Cheesy Jalapeno Bread

Mexican cuisine
Ingredients:
- 2 packages active dry yeast.
- 1 tsp sugar.
- 1 cup warm water.
- 4 cups bread flour + ½ cup additional flour as needed.
- 3 medium jalapeno peppers, chopped and seeds removed.
- ¾ tsp salt.
- 1 tbsp sugar.
- 1 egg room temperature.
- 1 tsp hot pepper sauce.
- ¾ cup whole milk.
- 2 cups chopped sharp cheddar cheese (½ inch cubes).
- ½ cup chopped pepper jack cheese (½ inch cubes).

Directions:
- Fit a stand mixer with a dough hook.
- Proof the yeast in the warm water mixed with 1 tsp sugar for 10 minutes or until foamy.

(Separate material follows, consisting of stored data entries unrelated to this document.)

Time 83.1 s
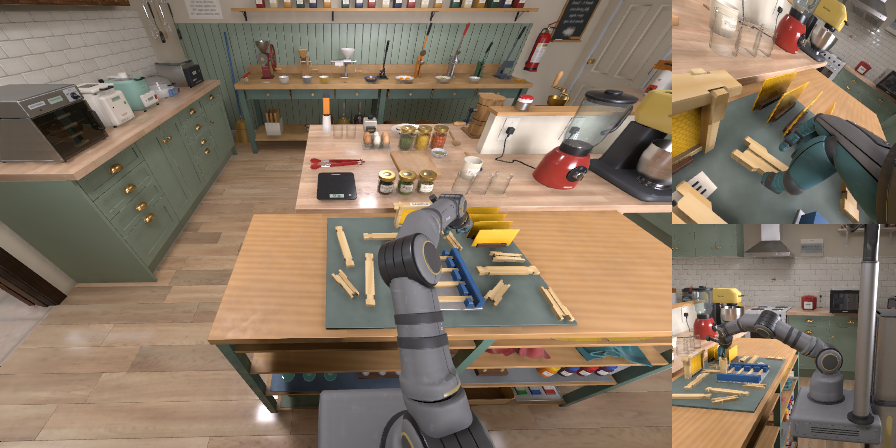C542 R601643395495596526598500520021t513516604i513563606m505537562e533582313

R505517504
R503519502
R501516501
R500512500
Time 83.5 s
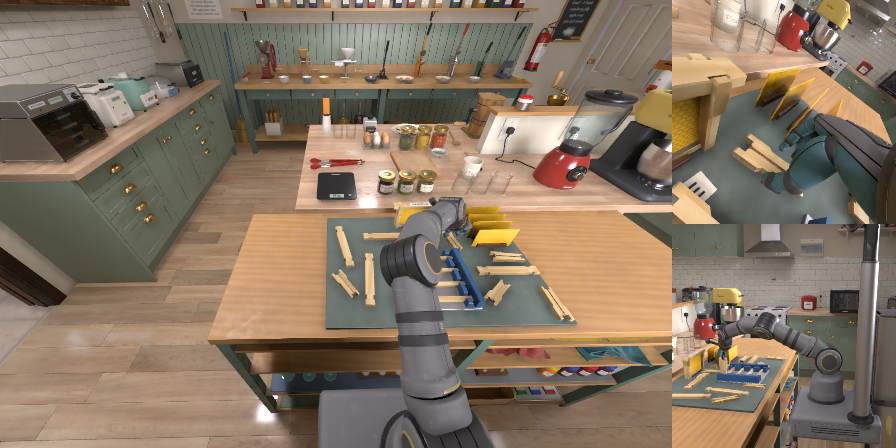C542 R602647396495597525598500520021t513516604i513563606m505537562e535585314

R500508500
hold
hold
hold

- Heat the milk in the microwave for 50 seconds on high and set aside.
- In a large stainless steel bowl, add 4 cups of flour, chopped jalapenos, salt, sugar, egg, hot pepper sauce and warmed milk.
- After the yeast has proofed, add it to the bowl and start kneading.

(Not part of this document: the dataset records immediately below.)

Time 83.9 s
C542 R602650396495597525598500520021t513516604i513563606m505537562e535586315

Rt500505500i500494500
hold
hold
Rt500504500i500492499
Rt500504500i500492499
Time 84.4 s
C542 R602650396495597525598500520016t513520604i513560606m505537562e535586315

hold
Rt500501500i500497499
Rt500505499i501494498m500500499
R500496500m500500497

- Add more flour as needed to create soft smooth semi-sticky dough.
- Keep kneading for 10 minutes.
- Remove the dough from the bowl and place it on a lightly floured board.
- Add the cubed cheese and knead until blended.
- After incorporating all the cheese, let the dough rest and cover with a tea towel.
- Allow the dough to rest 10 minutes.
- Gather the dough and knead gently for 30 seconds.
- Place the dough in a well oiled bowl and let rise until doubled. This should take about 1 hour.
- Punch down the dough and slice into 2 even pieces.
- Shape into 2 large loaves and place on a baking sheet lined with parchment paper.
- Cover with a clean tea towel and rise again for another hour until doubled in size.
- Sprinkle with grated Parmesan cheese or sesame seeds.
- Bake in a preheated 375 degree oven for 30 minutes or until the crust is golden brown.